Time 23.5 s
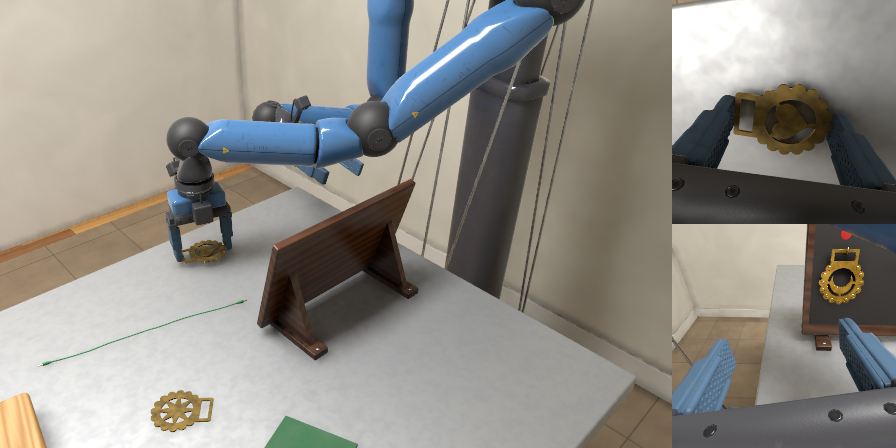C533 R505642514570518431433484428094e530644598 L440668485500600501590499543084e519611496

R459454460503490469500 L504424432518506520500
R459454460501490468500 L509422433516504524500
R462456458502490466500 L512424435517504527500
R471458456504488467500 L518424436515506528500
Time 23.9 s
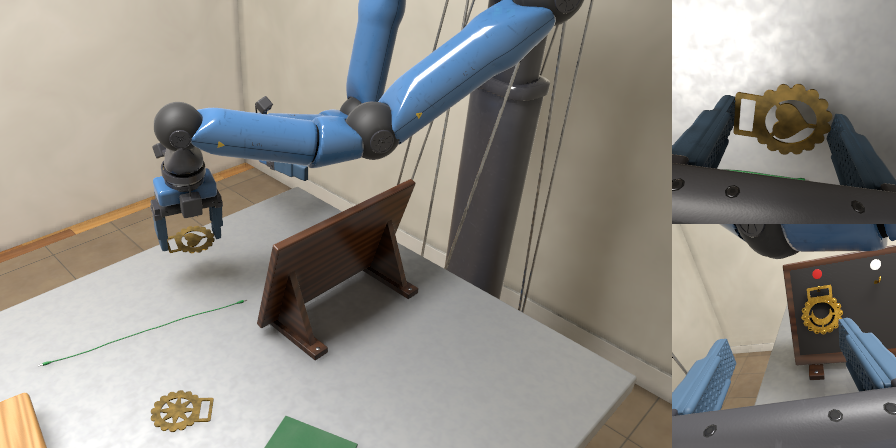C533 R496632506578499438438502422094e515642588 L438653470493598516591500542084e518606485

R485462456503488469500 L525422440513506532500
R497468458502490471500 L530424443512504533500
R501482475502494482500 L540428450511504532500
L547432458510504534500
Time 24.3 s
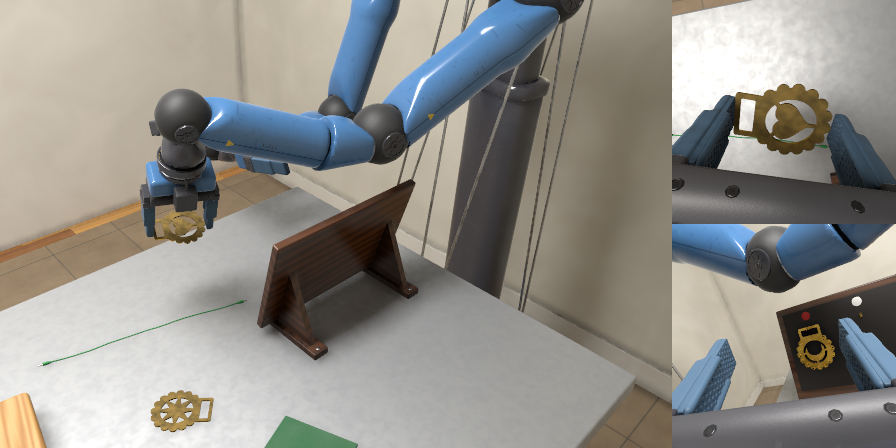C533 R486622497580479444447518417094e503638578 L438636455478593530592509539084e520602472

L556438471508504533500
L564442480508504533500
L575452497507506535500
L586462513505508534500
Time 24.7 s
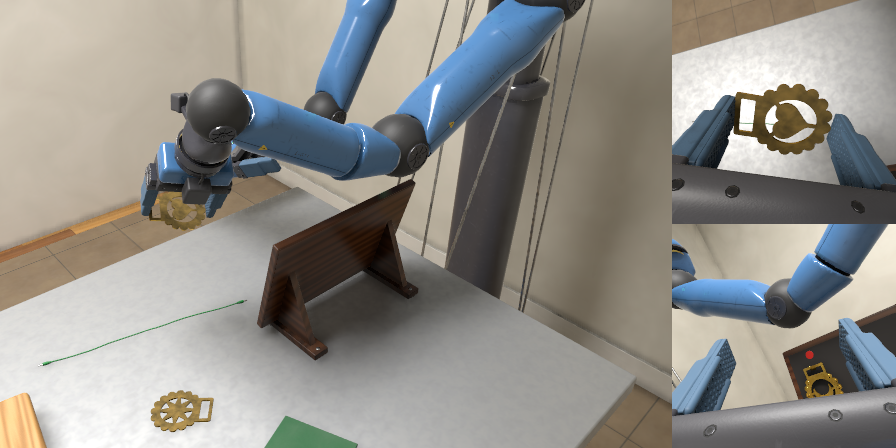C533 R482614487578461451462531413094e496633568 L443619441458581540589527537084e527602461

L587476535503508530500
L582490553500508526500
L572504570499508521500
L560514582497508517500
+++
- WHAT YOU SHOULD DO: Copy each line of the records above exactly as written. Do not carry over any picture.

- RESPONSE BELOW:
Time 23.5 s
C533 R505642514570518431433484428094e530644598 L440668485500600501590499543084e519611496

R459454460503490469500 L504424432518506520500
R459454460501490468500 L509422433516504524500
R462456458502490466500 L512424435517504527500
R471458456504488467500 L518424436515506528500
Time 23.9 s
C533 R496632506578499438438502422094e515642588 L438653470493598516591500542084e518606485

R485462456503488469500 L525422440513506532500
R497468458502490471500 L530424443512504533500
R501482475502494482500 L540428450511504532500
L547432458510504534500
Time 24.3 s
C533 R486622497580479444447518417094e503638578 L438636455478593530592509539084e520602472

L556438471508504533500
L564442480508504533500
L575452497507506535500
L586462513505508534500
Time 24.7 s
C533 R482614487578461451462531413094e496633568 L443619441458581540589527537084e527602461

L587476535503508530500
L582490553500508526500
L572504570499508521500
L560514582497508517500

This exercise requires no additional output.